The obvious workaround is to disable TSO by using the appropriate driver options. You could disable it on the host's physical Broadcom-NICs, but this would mean sacrificing the performance benefits of TSO for all VMs using these NICs.
We did not do that, because all other VMs did not have any problems with TSO. Instead we decided to disable TSO only inside the Linux VM that had this problem. This solved the issue for us.

Saturday, May 28, 2011

Network troubleshooting, Part II: What physical switch port does the pNIC connect to?

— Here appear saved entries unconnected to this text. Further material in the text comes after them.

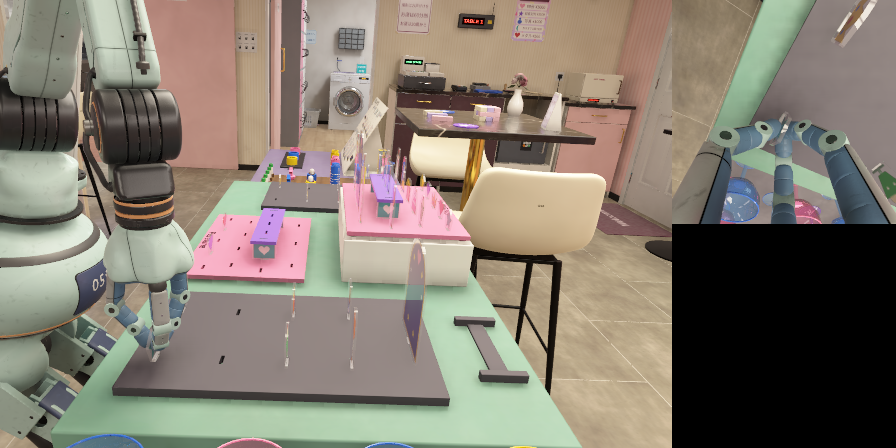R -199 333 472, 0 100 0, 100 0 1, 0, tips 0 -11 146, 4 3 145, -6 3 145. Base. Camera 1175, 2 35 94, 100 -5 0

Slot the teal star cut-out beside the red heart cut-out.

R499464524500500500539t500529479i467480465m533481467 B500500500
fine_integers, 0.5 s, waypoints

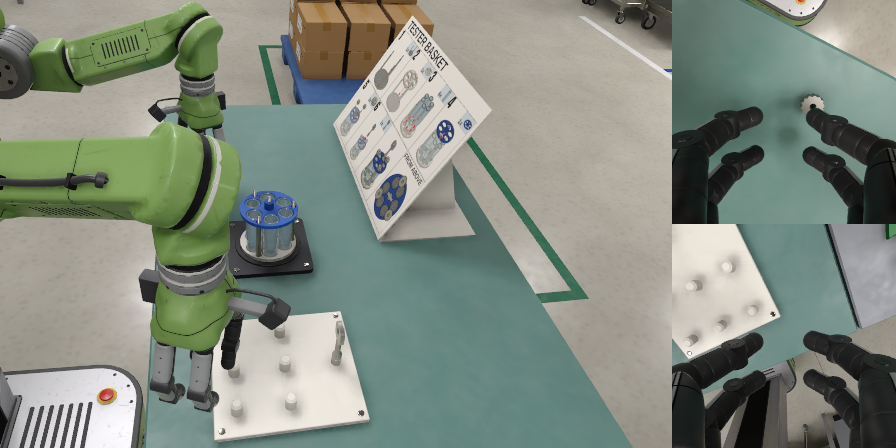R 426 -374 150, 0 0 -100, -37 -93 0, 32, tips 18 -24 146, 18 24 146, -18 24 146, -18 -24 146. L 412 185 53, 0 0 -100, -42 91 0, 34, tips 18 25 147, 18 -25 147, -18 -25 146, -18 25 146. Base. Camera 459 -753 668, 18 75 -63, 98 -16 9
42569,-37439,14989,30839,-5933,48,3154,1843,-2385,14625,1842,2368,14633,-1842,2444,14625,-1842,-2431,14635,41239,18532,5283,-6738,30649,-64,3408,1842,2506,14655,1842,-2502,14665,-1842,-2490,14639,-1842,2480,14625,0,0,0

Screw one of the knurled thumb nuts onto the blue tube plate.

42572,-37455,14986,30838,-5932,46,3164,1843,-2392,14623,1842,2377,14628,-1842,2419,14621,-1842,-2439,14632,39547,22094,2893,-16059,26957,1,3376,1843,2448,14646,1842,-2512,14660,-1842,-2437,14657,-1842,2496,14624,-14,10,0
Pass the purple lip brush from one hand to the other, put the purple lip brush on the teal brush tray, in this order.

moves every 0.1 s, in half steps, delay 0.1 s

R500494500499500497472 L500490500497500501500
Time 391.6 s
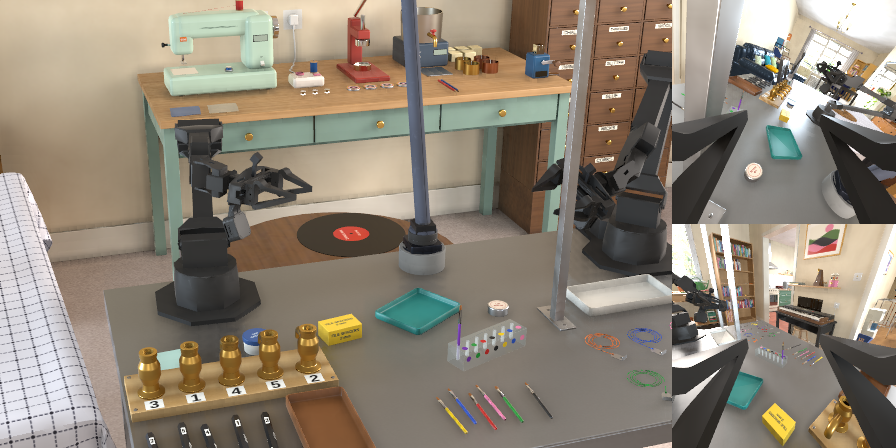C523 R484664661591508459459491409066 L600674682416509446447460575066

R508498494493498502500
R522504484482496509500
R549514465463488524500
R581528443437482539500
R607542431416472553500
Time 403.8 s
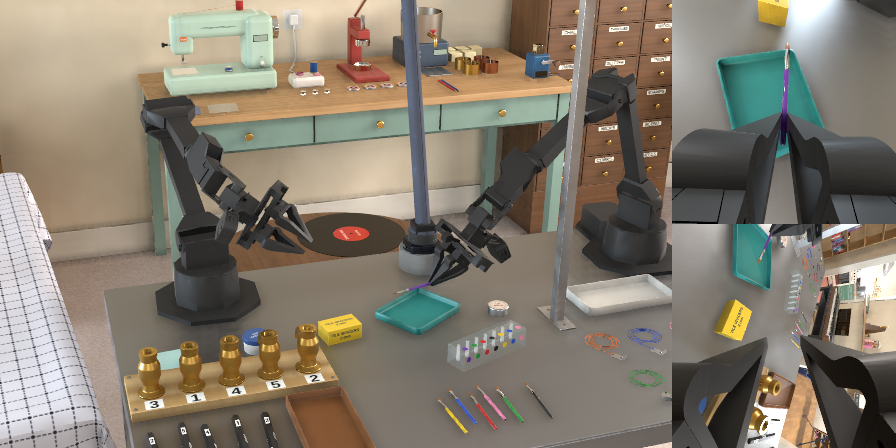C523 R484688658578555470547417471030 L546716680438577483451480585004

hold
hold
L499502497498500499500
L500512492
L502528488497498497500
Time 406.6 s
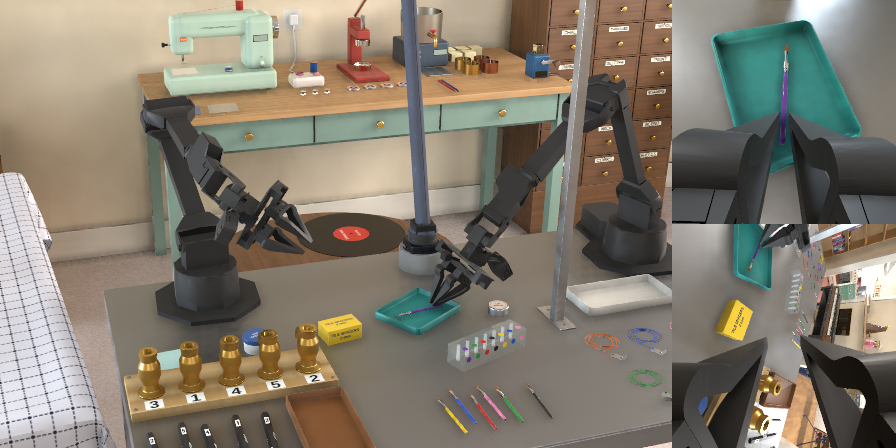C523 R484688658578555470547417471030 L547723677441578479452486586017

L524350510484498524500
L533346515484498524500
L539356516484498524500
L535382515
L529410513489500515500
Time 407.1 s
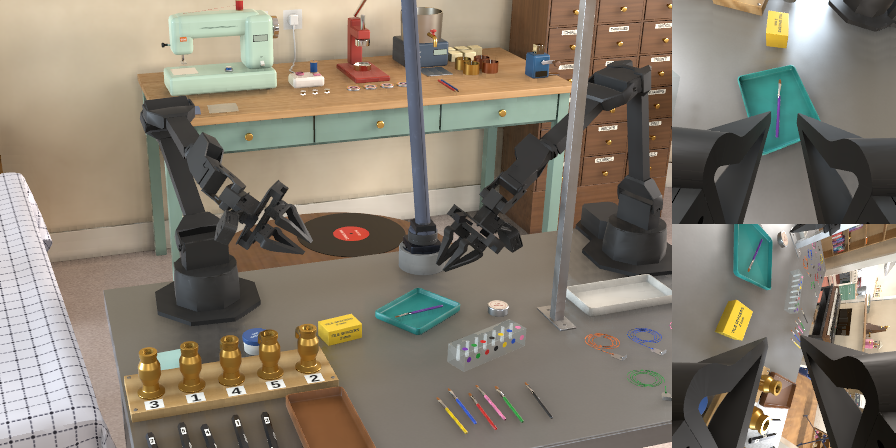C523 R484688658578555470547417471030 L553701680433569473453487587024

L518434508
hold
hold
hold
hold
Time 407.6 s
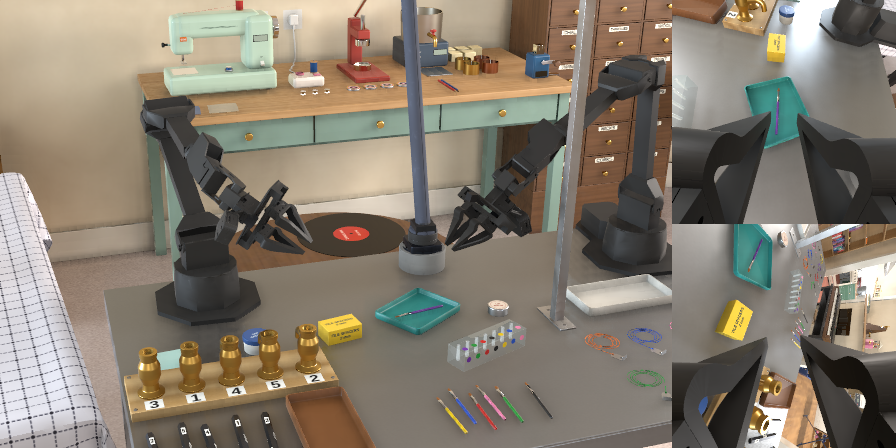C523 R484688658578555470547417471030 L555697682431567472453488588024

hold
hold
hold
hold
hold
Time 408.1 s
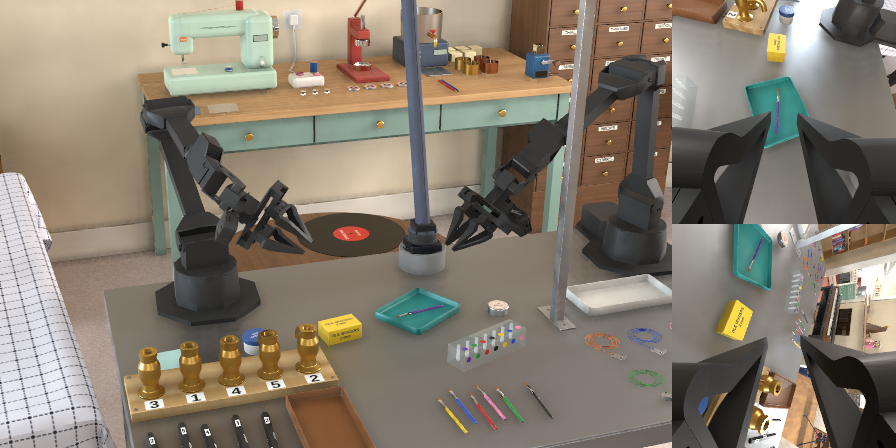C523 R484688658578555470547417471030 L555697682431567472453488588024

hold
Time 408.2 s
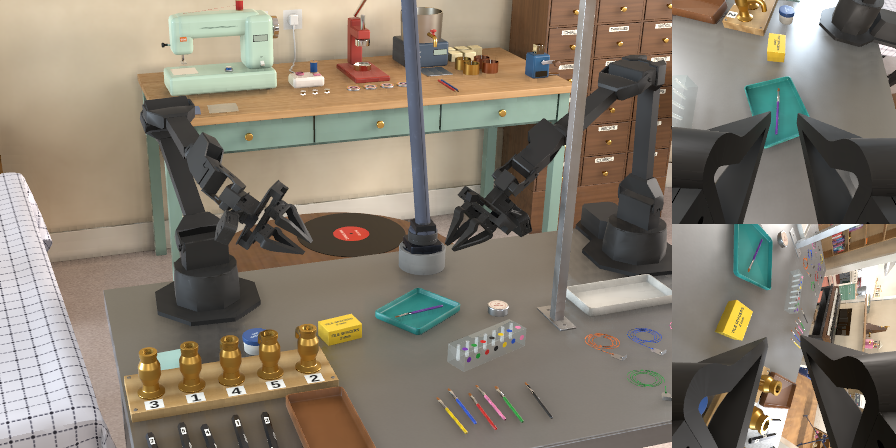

When you have found out what physical NIC (pNIC) a VM is actually using (see my previous post) you may want to check the external switch port that this pNIC connects to (Is it properly configured, what about the error counters?). Okay, what switch port do you need to check?
It is considered good data center practice to have every connection from every server's pNIC to the switch ports carefully documented. Do you? Do you trust the documentation? Is it up to date? If yes you are fine and can stop reading here...

If you want to be sure, and if you use Cisco switches in your data centers then there is a much more reliable way to track these connections: The Cisco Discovery Protocol (CDP). On Cisco devices this is enabled by default, and it periodically broadcasts interface information to the devices attached to its ports (like your ESX hosts).
By default ESX(i) (version 3.5 and above) will receive these broadcasts and display the information in it through the VI client. In the Hosts and Clusters-view select Networking in the Configuration tab of a host. This will display your virtual switches with their physical up-links (vmnic0, vmnic1, etc.). Now click on the little speech bubbles next to the Physical Adapters and a window like the following will pop up:

CDP information shown in the VI client

You can find a lot useful information here. The Device ID is the name of the Cisco switch. And Port ID shows the number/name of the switch module and the port number on that module. So you can tell your network admins exactly what switch port they need to check.

If CDP information is not available for a physical adapter the pop-up window will also tell you this. Possible reasons: You don't use Cisco switches or have CDP broadcasts disabled on them, or the ESX(i) host's interfaces are not in CDP listen mode.

For more detailed information on CDP and how to configure it in ESX see the VMware KB: Cisco Discovery Protocol (CDP) network information.